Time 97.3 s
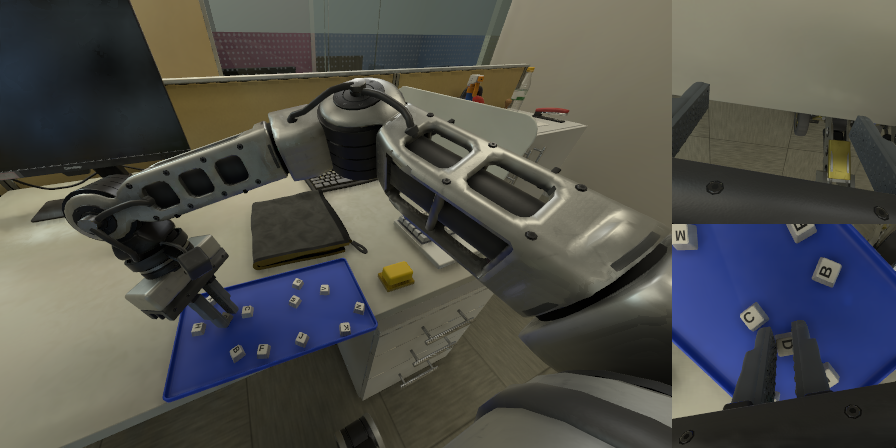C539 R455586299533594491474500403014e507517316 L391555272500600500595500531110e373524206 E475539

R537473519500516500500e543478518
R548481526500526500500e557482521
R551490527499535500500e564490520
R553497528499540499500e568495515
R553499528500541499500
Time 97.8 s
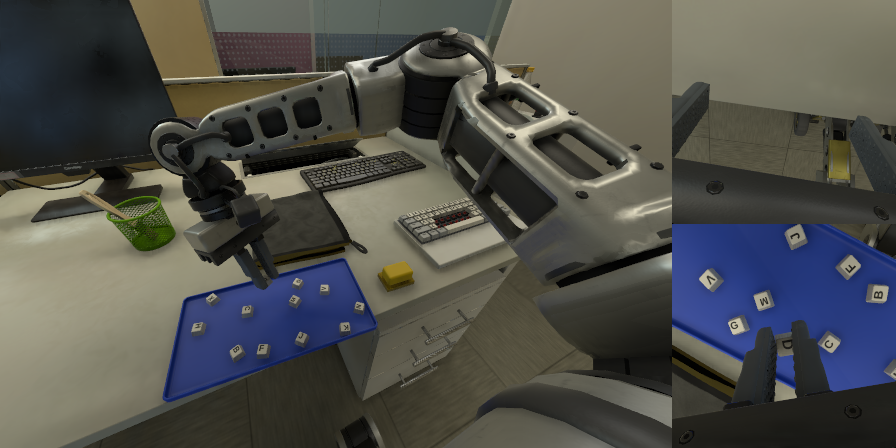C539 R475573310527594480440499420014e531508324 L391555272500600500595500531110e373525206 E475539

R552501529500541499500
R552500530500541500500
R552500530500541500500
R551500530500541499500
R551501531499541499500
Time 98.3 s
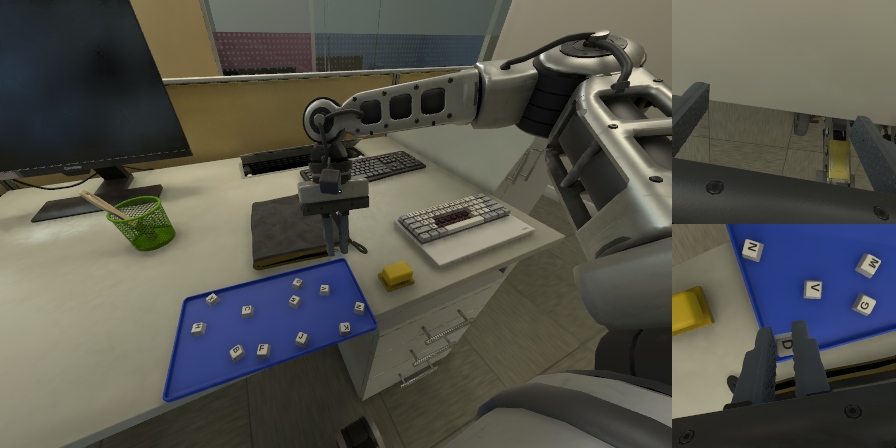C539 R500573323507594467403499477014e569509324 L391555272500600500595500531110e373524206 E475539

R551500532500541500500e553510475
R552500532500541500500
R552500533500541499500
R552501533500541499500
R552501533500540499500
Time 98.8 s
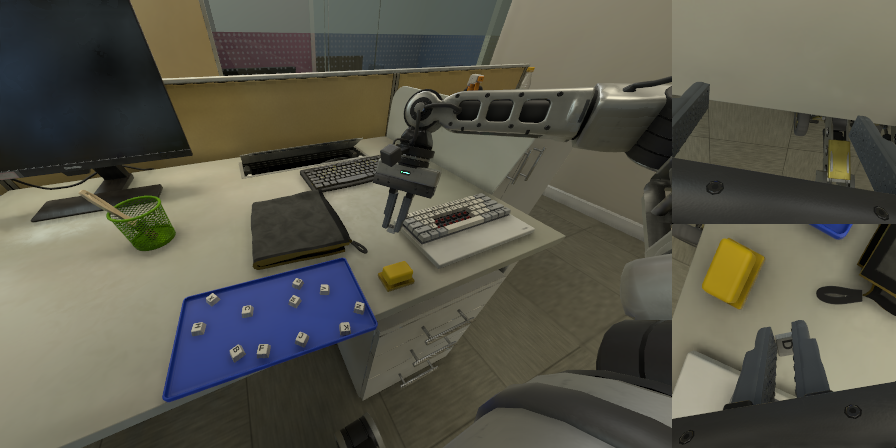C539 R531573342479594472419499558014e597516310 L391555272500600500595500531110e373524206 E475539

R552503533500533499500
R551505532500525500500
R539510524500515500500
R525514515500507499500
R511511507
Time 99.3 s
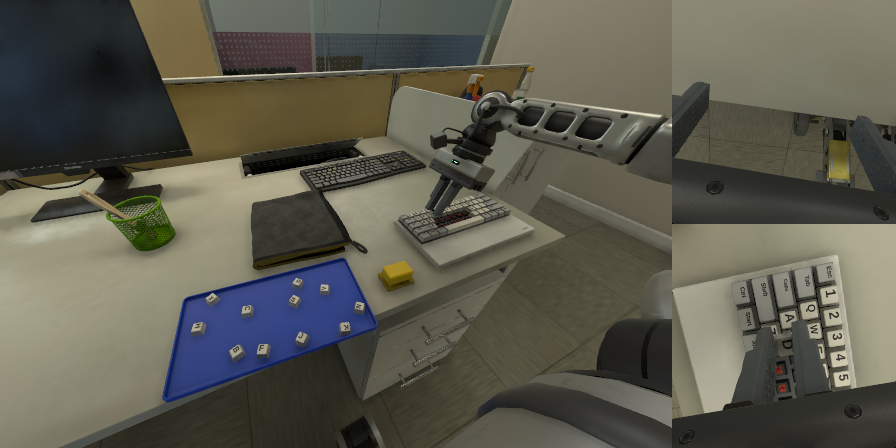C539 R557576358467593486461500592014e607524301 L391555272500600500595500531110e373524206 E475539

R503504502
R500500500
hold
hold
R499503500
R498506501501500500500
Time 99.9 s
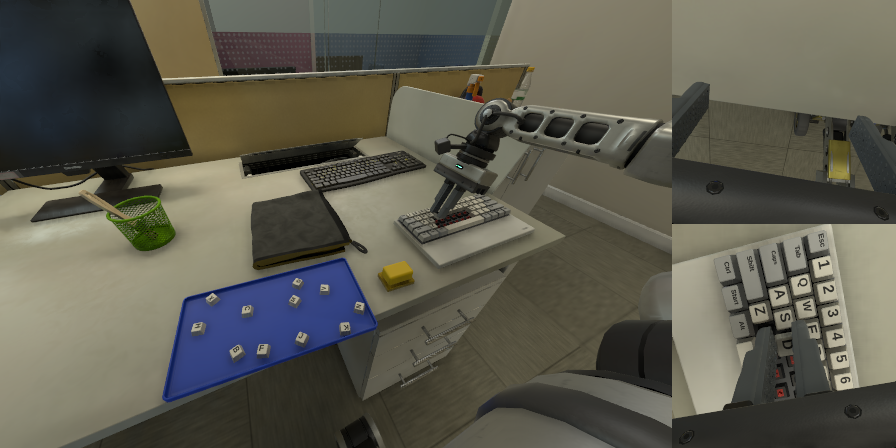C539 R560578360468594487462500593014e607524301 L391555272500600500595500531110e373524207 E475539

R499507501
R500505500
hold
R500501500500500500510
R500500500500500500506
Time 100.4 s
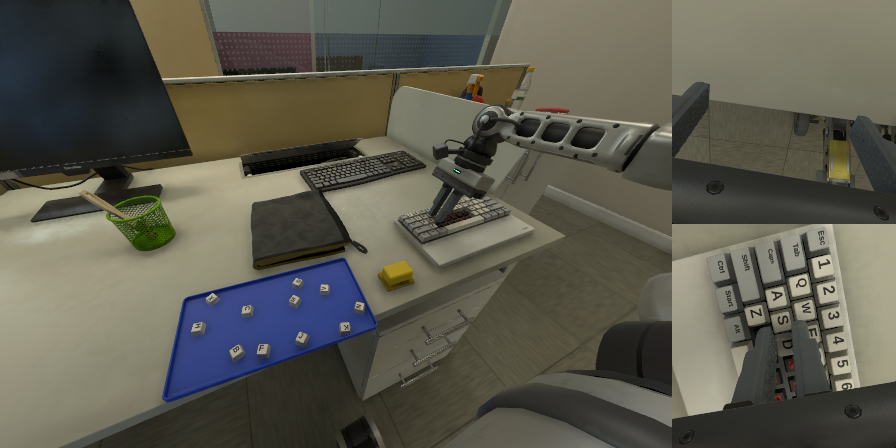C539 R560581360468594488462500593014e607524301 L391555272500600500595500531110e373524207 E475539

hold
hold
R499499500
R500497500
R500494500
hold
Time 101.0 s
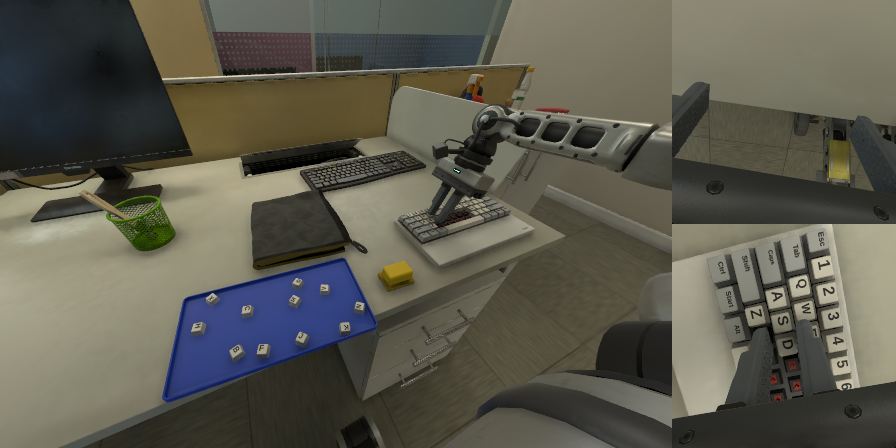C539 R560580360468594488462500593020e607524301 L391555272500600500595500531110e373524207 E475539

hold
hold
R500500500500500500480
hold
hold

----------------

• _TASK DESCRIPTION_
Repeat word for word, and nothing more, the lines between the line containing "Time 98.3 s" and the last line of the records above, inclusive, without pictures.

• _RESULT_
Time 98.3 s
C539 R500573323507594467403499477014e569509324 L391555272500600500595500531110e373524206 E475539

R551500532500541500500e553510475
R552500532500541500500
R552500533500541499500
R552501533500541499500
R552501533500540499500
Time 98.8 s
C539 R531573342479594472419499558014e597516310 L391555272500600500595500531110e373524206 E475539

R552503533500533499500
R551505532500525500500
R539510524500515500500
R525514515500507499500
R511511507
Time 99.3 s
C539 R557576358467593486461500592014e607524301 L391555272500600500595500531110e373524206 E475539

R503504502
R500500500
hold
hold
R499503500
R498506501501500500500
Time 99.9 s
C539 R560578360468594487462500593014e607524301 L391555272500600500595500531110e373524207 E475539

R499507501
R500505500
hold
R500501500500500500510
R500500500500500500506
Time 100.4 s
C539 R560581360468594488462500593014e607524301 L391555272500600500595500531110e373524207 E475539

hold
hold
R499499500
R500497500
R500494500
hold
Time 101.0 s
C539 R560580360468594488462500593020e607524301 L391555272500600500595500531110e373524207 E475539

hold
hold
R500500500500500500480
hold
hold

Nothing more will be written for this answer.